Тяжелая дверь в кабинет со стуком закрылась, в помещении некоторое время стояла тишина, нарушаемая лишь сопением толстого начальника тюрьмы. Наконец, представитель городской уголовки оторвал взгляд от стола:

— Как видишь, высшие чиновники решение уже приняли, — обращаясь к хозяину кабинета, покривил он губы с пышными усами над верхней. — Отморозки не те фигуры, чтобы заострять на них внимание.

— Да уж, личности не слишком известные, чтобы за процессом наблюдала вся страна, тогда бы постановление об их освобождении принять было бы труднее, — подключился к разговору начальник базарного уголовного розыска. — А этим слонкам деваться некуда самим, только и осталось, что друг друга мочить.

— Толк от этого, если мы их выпустим, хоть какой будет? — начальник тюрьмы зорко всмотрелся в собеседника. — Сидишь тут, и не знаешь, что творится на воле.

— Ну, дорогой, тебе да не знать. Не понял, почему администрация с прокурорским надзором отказались принимать участие в вопросе об освобождении отморозков? — откровенно засмеялся главный усатый сыскарь. — Центральный рынок — это кормушка для всей верхушки местной власти, там ворочаются бабки, которые не снились американцам с их развитой экономикой.

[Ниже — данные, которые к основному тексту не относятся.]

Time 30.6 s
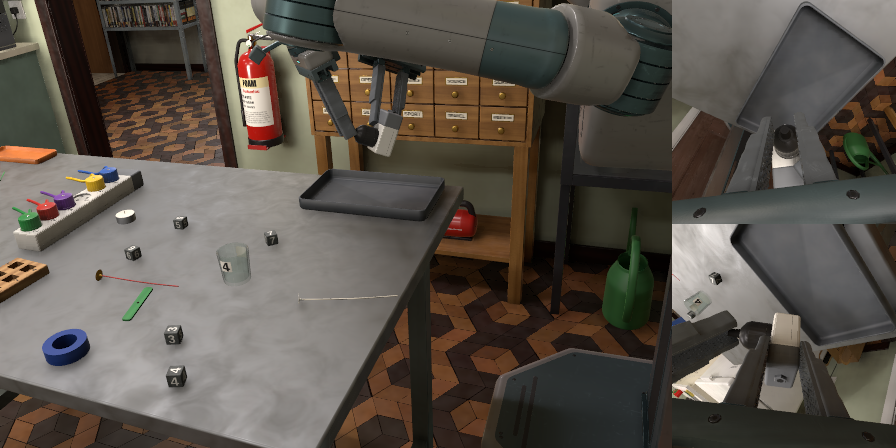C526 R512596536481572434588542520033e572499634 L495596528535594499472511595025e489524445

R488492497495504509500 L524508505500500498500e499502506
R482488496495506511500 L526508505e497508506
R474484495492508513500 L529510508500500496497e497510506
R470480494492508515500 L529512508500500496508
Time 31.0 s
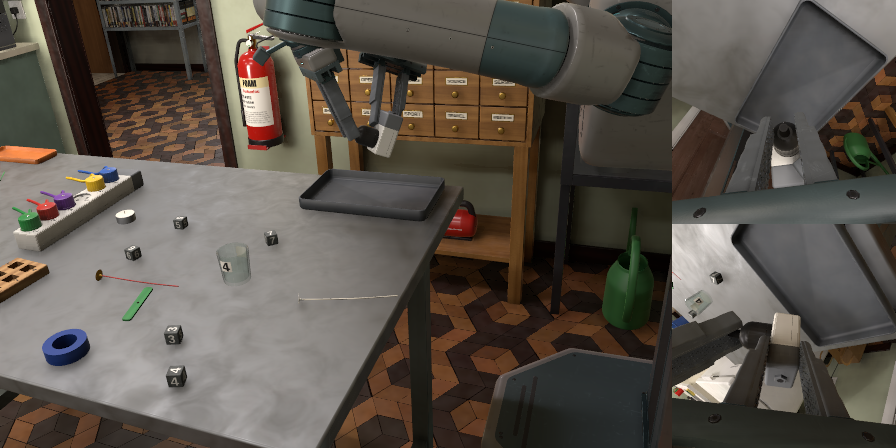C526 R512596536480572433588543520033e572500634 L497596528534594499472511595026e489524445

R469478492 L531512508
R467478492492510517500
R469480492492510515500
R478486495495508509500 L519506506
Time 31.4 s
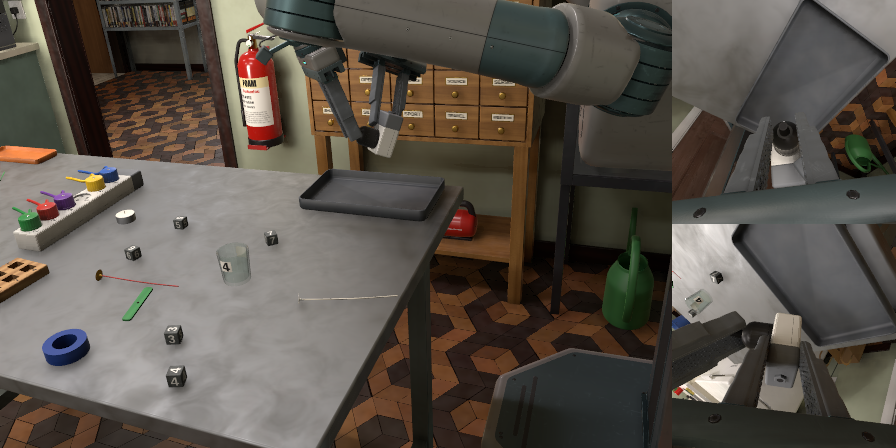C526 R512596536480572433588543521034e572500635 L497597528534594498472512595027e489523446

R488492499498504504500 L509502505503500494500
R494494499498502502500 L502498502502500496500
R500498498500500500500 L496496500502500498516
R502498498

— Если взять регион, подобный нашему, тогда да, — аккуратно поправил своего шефа базарный шварценеггер.

— Я имел ввиду не всю Америку.

— Вот это размах, а тут сидишь как в клетке, собственные пальцы обсасываешь, — тюремщик притворно развел руками. — Ну что же, давайте посмотрим на ваших подопечных, пусть они расскажут о себе сами.

— Ты бы еще обижался…

Но начальник крепких тюремных блоков за высоким кирпичным забором, обнесенным колючей проволокой, уже нажал на кнопку вызова надзирателей, подчиненных ему. Те не заставили себя долго ждать.